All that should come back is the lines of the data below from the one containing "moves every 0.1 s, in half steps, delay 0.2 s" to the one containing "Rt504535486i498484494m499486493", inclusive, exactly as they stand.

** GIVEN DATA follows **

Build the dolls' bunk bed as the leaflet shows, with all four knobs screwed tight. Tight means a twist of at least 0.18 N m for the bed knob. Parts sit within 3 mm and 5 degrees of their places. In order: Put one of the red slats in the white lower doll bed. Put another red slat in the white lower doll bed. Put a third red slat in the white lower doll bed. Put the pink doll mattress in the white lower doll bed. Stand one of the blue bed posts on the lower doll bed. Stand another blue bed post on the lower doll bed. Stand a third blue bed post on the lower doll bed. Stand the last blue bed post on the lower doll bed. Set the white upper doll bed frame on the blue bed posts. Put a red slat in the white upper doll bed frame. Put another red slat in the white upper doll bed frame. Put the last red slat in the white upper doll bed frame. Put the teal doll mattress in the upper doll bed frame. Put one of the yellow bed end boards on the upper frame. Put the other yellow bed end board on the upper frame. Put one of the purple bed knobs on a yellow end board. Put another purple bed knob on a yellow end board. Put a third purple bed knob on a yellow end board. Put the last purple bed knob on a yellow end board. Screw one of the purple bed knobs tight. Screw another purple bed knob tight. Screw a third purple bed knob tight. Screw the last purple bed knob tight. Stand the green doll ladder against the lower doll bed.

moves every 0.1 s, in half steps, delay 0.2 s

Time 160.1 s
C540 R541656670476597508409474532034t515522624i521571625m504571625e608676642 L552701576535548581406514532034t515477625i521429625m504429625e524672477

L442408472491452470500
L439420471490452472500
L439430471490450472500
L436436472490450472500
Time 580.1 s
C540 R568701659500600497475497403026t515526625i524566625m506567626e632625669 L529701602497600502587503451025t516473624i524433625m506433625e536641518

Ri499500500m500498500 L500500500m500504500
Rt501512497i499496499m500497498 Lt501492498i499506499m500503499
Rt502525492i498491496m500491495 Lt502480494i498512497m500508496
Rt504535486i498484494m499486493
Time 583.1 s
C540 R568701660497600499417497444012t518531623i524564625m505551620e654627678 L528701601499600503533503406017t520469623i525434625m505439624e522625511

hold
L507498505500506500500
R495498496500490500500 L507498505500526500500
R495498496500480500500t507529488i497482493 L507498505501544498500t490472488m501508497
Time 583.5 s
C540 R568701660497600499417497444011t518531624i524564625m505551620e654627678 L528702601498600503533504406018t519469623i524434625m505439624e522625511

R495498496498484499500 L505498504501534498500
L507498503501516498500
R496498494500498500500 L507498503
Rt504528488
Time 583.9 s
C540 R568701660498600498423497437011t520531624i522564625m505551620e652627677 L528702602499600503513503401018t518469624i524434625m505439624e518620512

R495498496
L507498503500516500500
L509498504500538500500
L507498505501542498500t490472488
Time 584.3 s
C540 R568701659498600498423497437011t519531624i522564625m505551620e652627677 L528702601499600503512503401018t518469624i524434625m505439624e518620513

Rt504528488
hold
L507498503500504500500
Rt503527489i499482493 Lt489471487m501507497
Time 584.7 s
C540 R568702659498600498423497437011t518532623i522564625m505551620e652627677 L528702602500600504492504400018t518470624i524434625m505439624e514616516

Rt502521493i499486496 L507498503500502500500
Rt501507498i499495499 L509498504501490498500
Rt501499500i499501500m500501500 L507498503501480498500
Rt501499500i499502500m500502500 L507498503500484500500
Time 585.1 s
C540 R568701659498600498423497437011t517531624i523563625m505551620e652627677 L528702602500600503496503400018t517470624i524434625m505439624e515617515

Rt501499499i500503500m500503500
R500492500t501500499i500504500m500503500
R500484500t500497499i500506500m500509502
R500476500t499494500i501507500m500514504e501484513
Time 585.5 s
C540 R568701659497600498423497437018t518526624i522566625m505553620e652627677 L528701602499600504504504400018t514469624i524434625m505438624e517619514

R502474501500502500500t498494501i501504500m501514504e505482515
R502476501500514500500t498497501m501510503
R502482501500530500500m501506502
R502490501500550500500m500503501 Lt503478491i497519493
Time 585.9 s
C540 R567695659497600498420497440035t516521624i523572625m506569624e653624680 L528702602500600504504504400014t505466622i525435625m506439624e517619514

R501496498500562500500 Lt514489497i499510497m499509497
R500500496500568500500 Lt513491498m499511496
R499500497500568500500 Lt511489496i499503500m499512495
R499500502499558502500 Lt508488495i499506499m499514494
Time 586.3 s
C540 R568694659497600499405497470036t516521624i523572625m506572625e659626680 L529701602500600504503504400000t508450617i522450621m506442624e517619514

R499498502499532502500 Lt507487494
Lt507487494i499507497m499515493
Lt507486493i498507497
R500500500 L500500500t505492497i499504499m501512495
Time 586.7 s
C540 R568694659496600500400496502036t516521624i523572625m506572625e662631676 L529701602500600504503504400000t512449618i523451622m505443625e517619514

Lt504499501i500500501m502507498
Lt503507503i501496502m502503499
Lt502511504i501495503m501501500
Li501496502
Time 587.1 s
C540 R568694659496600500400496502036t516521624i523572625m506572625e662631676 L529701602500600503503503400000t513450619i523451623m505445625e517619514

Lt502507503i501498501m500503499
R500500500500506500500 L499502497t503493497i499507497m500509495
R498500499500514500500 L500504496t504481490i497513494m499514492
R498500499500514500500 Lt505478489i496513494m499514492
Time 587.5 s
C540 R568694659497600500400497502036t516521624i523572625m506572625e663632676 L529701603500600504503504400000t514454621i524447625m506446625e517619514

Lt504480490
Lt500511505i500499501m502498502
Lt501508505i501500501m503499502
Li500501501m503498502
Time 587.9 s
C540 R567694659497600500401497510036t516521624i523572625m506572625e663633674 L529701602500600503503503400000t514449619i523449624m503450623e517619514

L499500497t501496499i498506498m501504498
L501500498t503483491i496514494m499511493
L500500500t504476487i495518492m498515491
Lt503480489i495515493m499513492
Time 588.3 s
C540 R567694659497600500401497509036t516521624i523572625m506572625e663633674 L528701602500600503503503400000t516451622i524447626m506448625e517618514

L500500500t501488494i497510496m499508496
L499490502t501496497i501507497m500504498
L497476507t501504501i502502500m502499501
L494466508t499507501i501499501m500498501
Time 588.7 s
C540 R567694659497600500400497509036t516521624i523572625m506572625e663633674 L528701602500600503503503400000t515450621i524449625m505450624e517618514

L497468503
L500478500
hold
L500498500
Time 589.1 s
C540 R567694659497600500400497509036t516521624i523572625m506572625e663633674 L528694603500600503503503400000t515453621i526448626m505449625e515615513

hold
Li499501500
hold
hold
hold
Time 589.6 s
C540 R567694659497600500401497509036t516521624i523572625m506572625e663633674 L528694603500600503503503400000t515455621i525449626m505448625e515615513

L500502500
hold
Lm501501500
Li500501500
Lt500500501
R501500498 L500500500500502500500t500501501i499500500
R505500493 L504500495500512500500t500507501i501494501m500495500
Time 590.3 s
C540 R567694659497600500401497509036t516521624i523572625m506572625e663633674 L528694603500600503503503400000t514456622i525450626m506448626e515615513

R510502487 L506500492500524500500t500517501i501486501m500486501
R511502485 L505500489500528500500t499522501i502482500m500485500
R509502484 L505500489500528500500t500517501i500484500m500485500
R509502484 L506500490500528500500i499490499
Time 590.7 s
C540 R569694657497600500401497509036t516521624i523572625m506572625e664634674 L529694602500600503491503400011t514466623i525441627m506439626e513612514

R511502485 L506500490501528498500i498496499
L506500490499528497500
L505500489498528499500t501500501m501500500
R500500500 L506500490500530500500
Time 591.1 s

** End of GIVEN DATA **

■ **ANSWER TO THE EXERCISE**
moves every 0.1 s, in half steps, delay 0.2 s

Time 160.1 s
C540 R541656670476597508409474532034t515522624i521571625m504571625e608676642 L552701576535548581406514532034t515477625i521429625m504429625e524672477

L442408472491452470500
L439420471490452472500
L439430471490450472500
L436436472490450472500
Time 580.1 s
C540 R568701659500600497475497403026t515526625i524566625m506567626e632625669 L529701602497600502587503451025t516473624i524433625m506433625e536641518

Ri499500500m500498500 L500500500m500504500
Rt501512497i499496499m500497498 Lt501492498i499506499m500503499
Rt502525492i498491496m500491495 Lt502480494i498512497m500508496
Rt504535486i498484494m499486493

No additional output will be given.